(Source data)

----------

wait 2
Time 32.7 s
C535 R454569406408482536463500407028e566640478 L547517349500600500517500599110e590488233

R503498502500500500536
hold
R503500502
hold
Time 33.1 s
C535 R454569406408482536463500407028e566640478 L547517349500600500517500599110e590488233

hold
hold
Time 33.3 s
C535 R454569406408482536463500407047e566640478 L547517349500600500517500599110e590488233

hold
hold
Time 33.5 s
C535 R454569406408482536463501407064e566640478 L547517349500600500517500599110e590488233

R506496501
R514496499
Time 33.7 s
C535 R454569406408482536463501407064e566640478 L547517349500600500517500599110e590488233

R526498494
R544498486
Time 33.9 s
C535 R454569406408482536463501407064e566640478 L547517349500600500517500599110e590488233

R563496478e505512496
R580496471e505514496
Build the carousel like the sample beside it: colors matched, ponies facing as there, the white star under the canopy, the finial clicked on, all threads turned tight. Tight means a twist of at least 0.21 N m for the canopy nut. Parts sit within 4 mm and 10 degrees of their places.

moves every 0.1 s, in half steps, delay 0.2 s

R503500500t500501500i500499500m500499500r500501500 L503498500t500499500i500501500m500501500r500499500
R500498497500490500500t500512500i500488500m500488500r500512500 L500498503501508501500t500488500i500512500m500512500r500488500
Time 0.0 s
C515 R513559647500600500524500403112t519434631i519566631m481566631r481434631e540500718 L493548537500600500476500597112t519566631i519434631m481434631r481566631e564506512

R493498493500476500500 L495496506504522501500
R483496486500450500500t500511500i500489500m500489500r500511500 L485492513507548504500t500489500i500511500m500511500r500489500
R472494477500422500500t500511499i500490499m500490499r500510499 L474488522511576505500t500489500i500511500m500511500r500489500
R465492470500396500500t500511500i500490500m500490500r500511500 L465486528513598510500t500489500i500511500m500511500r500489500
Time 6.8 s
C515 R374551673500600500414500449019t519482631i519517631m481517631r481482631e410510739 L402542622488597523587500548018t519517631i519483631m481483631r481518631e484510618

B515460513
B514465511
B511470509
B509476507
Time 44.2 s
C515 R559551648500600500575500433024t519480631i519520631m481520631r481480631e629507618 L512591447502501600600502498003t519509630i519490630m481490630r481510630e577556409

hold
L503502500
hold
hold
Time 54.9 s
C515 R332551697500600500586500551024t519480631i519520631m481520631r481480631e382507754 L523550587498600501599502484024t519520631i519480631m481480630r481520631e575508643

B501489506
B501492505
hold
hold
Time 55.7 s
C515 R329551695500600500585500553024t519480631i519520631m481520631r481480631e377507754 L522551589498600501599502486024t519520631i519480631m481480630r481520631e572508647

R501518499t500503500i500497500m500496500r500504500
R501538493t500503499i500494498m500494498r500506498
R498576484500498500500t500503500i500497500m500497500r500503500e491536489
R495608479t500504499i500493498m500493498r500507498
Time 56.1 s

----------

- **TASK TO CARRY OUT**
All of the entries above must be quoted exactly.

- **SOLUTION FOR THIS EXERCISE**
wait 2
Time 32.7 s
C535 R454569406408482536463500407028e566640478 L547517349500600500517500599110e590488233

R503498502500500500536
hold
R503500502
hold
Time 33.1 s
C535 R454569406408482536463500407028e566640478 L547517349500600500517500599110e590488233

hold
hold
Time 33.3 s
C535 R454569406408482536463500407047e566640478 L547517349500600500517500599110e590488233

hold
hold
Time 33.5 s
C535 R454569406408482536463501407064e566640478 L547517349500600500517500599110e590488233

R506496501
R514496499
Time 33.7 s
C535 R454569406408482536463501407064e566640478 L547517349500600500517500599110e590488233

R526498494
R544498486
Time 33.9 s
C535 R454569406408482536463501407064e566640478 L547517349500600500517500599110e590488233

R563496478e505512496
R580496471e505514496
Build the carousel like the sample beside it: colors matched, ponies facing as there, the white star under the canopy, the finial clicked on, all threads turned tight. Tight means a twist of at least 0.21 N m for the canopy nut. Parts sit within 4 mm and 10 degrees of their places.

moves every 0.1 s, in half steps, delay 0.2 s

R503500500t500501500i500499500m500499500r500501500 L503498500t500499500i500501500m500501500r500499500
R500498497500490500500t500512500i500488500m500488500r500512500 L500498503501508501500t500488500i500512500m500512500r500488500
Time 0.0 s
C515 R513559647500600500524500403112t519434631i519566631m481566631r481434631e540500718 L493548537500600500476500597112t519566631i519434631m481434631r481566631e564506512

R493498493500476500500 L495496506504522501500
R483496486500450500500t500511500i500489500m500489500r500511500 L485492513507548504500t500489500i500511500m500511500r500489500
R472494477500422500500t500511499i500490499m500490499r500510499 L474488522511576505500t500489500i500511500m500511500r500489500
R465492470500396500500t500511500i500490500m500490500r500511500 L465486528513598510500t500489500i500511500m500511500r500489500
Time 6.8 s
C515 R374551673500600500414500449019t519482631i519517631m481517631r481482631e410510739 L402542622488597523587500548018t519517631i519483631m481483631r481518631e484510618

B515460513
B514465511
B511470509
B509476507
Time 44.2 s
C515 R559551648500600500575500433024t519480631i519520631m481520631r481480631e629507618 L512591447502501600600502498003t519509630i519490630m481490630r481510630e577556409

hold
L503502500
hold
hold
Time 54.9 s
C515 R332551697500600500586500551024t519480631i519520631m481520631r481480631e382507754 L523550587498600501599502484024t519520631i519480631m481480630r481520631e575508643

B501489506
B501492505
hold
hold
Time 55.7 s
C515 R329551695500600500585500553024t519480631i519520631m481520631r481480631e377507754 L522551589498600501599502486024t519520631i519480631m481480630r481520631e572508647

R501518499t500503500i500497500m500496500r500504500
R501538493t500503499i500494498m500494498r500506498
R498576484500498500500t500503500i500497500m500497500r500503500e491536489
R495608479t500504499i500493498m500493498r500507498
Time 56.1 s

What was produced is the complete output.